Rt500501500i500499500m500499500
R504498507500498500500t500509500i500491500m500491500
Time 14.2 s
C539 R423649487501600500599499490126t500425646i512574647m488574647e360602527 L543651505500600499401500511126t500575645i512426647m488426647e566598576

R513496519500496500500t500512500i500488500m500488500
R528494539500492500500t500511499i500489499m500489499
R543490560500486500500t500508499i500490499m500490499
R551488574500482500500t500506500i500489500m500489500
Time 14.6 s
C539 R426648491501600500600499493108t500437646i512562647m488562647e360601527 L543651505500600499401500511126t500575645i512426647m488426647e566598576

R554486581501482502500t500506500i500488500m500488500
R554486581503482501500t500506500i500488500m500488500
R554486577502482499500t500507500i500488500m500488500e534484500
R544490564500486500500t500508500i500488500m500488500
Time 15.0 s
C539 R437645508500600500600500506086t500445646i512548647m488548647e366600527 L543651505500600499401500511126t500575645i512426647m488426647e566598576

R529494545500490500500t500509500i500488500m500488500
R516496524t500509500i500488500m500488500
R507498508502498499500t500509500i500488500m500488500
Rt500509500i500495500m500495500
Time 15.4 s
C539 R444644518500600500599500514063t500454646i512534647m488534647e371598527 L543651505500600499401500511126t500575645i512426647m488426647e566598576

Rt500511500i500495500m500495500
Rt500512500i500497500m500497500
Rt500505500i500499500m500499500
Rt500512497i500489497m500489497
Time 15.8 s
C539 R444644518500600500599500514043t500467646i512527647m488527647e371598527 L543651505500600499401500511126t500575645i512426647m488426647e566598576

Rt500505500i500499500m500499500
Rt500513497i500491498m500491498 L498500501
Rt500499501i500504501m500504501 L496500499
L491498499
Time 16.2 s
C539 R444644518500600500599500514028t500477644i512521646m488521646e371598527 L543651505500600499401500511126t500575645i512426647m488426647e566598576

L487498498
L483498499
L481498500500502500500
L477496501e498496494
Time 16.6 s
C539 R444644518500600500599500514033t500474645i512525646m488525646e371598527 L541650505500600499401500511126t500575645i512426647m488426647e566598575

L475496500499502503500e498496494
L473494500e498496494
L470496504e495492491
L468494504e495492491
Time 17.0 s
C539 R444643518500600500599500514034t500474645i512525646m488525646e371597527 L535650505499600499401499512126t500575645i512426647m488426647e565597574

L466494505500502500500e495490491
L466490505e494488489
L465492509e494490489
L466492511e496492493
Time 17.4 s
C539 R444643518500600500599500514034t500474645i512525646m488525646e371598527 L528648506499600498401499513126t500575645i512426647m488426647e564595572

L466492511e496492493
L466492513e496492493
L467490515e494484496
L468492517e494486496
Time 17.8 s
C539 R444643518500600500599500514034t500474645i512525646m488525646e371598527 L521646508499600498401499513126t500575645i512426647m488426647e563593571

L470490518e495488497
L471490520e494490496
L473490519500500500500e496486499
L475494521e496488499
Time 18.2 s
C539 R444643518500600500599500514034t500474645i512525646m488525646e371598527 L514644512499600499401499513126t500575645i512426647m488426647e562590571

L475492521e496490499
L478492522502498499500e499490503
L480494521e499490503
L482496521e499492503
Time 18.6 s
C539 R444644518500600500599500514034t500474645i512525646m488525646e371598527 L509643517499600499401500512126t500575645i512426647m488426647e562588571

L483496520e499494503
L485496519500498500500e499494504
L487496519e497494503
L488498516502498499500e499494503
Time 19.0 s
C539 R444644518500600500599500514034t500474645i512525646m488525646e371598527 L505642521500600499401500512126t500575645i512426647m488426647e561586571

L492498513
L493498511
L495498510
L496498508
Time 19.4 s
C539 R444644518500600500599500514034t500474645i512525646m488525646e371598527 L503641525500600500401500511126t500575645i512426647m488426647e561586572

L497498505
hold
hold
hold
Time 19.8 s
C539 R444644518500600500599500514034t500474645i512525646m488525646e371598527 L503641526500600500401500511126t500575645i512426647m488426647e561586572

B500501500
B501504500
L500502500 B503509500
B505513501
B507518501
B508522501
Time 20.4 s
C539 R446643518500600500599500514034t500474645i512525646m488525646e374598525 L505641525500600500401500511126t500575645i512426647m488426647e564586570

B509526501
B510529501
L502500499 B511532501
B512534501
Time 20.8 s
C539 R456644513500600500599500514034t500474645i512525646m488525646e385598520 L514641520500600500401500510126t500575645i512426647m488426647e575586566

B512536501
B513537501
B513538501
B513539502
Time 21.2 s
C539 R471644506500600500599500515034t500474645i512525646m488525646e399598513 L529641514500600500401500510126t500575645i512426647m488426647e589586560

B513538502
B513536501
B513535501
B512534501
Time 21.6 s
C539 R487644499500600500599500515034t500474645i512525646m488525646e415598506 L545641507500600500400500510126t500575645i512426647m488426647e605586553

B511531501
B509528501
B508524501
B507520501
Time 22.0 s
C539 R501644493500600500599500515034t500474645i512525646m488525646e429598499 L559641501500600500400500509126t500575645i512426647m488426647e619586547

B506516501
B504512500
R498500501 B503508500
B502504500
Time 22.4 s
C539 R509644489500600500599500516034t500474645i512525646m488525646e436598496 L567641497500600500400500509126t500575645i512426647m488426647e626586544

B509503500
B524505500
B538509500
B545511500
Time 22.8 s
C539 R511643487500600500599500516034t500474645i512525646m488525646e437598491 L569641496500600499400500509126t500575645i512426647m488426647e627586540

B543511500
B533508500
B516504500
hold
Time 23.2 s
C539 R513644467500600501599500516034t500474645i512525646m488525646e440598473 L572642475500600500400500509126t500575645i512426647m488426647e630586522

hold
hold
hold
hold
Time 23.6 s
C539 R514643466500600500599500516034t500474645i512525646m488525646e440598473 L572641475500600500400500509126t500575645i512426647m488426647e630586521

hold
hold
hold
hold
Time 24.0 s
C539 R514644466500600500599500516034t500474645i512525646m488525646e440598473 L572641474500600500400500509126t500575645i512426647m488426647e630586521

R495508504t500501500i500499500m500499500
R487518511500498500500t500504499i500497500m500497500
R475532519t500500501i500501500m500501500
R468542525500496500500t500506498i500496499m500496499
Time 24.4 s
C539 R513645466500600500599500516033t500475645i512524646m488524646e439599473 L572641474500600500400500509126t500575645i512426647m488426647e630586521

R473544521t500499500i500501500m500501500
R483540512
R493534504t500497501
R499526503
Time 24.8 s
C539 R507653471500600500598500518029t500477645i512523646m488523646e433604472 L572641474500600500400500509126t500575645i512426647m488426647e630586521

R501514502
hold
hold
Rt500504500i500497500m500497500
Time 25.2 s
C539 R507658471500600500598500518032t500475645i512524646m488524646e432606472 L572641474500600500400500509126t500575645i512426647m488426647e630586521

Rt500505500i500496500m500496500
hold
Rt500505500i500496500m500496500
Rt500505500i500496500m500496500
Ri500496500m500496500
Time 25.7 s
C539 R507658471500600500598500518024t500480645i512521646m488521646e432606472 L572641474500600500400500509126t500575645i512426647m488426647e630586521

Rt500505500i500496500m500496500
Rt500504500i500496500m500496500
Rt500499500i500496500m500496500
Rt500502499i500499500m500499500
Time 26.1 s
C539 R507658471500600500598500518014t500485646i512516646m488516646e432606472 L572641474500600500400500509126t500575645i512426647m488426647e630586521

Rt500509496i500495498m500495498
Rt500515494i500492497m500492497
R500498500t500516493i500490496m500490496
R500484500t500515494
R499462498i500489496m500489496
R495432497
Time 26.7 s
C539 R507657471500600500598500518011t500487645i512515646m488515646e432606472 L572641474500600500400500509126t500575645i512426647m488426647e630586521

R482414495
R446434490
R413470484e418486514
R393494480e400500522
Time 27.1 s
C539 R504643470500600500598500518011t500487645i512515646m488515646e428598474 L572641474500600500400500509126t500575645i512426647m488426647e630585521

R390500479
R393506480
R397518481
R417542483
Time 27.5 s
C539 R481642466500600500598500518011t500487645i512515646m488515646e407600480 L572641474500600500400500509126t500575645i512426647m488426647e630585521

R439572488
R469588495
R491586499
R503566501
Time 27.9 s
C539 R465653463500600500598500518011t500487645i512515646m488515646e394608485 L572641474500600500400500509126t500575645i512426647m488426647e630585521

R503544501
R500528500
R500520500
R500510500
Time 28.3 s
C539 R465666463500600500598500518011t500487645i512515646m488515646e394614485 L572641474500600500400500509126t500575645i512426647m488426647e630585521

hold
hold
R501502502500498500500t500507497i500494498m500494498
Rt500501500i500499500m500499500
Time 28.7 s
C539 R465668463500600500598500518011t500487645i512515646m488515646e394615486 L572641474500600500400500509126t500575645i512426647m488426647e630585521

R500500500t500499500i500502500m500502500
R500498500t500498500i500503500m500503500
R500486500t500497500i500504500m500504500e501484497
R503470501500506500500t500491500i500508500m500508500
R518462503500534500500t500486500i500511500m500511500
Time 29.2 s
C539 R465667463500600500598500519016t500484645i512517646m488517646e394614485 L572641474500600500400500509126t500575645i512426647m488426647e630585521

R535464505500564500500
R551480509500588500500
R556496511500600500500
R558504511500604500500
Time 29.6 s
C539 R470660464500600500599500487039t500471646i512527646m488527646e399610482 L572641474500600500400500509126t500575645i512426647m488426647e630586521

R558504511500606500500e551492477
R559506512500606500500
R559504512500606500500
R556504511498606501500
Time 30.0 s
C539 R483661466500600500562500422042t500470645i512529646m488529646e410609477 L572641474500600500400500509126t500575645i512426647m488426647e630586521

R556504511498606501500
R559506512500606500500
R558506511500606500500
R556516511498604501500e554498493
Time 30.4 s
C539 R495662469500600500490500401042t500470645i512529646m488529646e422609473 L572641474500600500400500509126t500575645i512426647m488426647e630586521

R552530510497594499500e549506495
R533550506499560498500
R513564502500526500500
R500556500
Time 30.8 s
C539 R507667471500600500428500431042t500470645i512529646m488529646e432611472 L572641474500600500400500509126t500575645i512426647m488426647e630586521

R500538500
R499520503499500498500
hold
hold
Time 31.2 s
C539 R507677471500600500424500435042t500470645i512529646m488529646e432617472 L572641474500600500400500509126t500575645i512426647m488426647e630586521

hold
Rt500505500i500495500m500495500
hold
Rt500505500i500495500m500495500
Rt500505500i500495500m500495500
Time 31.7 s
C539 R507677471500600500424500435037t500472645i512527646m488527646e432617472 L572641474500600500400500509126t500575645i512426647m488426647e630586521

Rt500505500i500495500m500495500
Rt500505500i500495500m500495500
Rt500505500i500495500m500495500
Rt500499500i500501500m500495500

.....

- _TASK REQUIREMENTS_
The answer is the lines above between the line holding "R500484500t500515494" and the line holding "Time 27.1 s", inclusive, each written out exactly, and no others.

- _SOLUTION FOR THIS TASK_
R500484500t500515494
R499462498i500489496m500489496
R495432497
Time 26.7 s
C539 R507657471500600500598500518011t500487645i512515646m488515646e432606472 L572641474500600500400500509126t500575645i512426647m488426647e630586521

R482414495
R446434490
R413470484e418486514
R393494480e400500522
Time 27.1 s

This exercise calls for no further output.